I realise I can’t argue for a Border Poll under the terms of the Good Friday Agreement and just ignore the fact that there is a whole Strand One on local powersharing. I am a cherry picker in many things, but not in my peace agreements. But walking on the sunny side of the street doesn’t mean we don’t have our eyes open. And there is one happy department worth keeping our little eyes on. The department for the Economy. Yeah that department responsible for RHI, where a bit of roguish renegade behaviour went on.

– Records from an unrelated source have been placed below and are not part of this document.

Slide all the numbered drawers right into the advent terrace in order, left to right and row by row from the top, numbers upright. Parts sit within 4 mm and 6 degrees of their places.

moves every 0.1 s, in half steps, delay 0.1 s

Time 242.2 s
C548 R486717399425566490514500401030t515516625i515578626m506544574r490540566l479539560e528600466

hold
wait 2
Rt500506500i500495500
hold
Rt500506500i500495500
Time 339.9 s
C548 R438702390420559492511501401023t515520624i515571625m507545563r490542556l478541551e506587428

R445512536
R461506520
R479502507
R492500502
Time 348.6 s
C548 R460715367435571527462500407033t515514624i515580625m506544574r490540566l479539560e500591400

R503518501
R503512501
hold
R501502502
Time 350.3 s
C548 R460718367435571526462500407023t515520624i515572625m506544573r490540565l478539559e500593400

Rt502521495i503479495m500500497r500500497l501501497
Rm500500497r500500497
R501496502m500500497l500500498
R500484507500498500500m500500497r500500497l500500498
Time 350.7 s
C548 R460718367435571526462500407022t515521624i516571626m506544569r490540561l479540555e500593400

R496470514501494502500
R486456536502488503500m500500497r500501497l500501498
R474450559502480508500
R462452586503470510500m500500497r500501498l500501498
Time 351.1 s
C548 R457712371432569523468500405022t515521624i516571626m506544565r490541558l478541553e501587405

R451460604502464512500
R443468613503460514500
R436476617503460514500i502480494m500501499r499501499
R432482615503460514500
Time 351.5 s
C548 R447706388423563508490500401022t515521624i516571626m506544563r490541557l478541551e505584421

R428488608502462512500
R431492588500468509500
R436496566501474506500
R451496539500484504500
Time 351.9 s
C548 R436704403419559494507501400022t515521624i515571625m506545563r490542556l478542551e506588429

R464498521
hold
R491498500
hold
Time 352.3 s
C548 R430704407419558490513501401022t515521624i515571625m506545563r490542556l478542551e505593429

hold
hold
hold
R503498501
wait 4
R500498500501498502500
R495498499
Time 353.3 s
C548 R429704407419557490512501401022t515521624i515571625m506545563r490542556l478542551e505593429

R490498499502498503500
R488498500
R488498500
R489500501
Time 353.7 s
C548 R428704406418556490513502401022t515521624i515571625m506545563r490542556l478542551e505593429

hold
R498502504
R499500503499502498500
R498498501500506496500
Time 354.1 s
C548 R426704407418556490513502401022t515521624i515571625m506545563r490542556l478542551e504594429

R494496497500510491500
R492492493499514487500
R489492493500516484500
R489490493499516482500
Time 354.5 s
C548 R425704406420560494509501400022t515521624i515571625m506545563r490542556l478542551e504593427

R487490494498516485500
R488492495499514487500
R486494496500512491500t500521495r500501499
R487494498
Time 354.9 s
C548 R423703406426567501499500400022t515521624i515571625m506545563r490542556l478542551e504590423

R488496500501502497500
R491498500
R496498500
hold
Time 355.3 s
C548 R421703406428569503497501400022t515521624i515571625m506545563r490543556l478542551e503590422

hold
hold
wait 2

Diane Dodds is its new minister. The newly co-opted member for Upper Bann replaced Carla Lockhart MLA who was elected MP. This was an undoubted relief to the Dodds’ bank manager when Diane was facing unemployment with Brexit ending her MEP career, and husband Nigel had been deposed from his MP seat in North Belfast. Mrs Dodds is a Eurosceptic and was to that end a loud voice in Brussels as MEP. In particular, she used to position to amplify the DUP’s Westminster movable Brexit feast position, during the heady if brief confidence and supply years with the Conservative Party.  

Now Diane has a new focus with a senior and key role in the tentative yet positive Executive, and its unanimous stated focus on “delivery”. Her role will be at the sharp end of the consequences of Brexit. Basically, she has to attract investment and devise economic strategy in the context of a wholly different and impaired economic and trade environment. Of course this impaired environment was something she advocated, and must make her new role as minister more challenging than anyone could ever have imagined.

European inward investment is normally attracted by access toa skilled and educated workforce, freedom of movement in the context of modern global economies and, critically, access to markets. Brexit obviously is going to make all of those factors more difficult if not impossible. But Minister Dodds is gliding along like the proverbial swan without mentioning the B word.

Right now, we know young people in the North of Ireland can expect to come away from their education system less well qualified and skilled than their peers living in the south or even in Britain. I know that is hard to believe given the incredible and brilliant young people that surround us, but the figures don’t lie. Proportionately less will finish their education with secondary and third level qualifications. Brexit will make that even worse with less access to European centres of learning and associated opportunities. Freedom of Movement will be restricted. A key desirable for the Tories but disastrous for a modern economy. And with markets East/West will be deliberately impeded with the inevitable restrictions, despite the Withdrawal Agreement and Boris Johnson’s wayward assurances. The picture looks bleak for persuading those choosing where to invest.

When questioned last week however Diane Dodds was tone deaf to Brexit and instead talked about reducing corporation tax. Utterly unconvincing old tat in the context of what is facing her. 

There is no magic bullet to the challenges which face the local economy, and anything that does emerge will be in the context of maximising all island relationships. Will Mrs Dodds be capable to steering this most challenging of ships in these most adverse of conditions? We wait to see.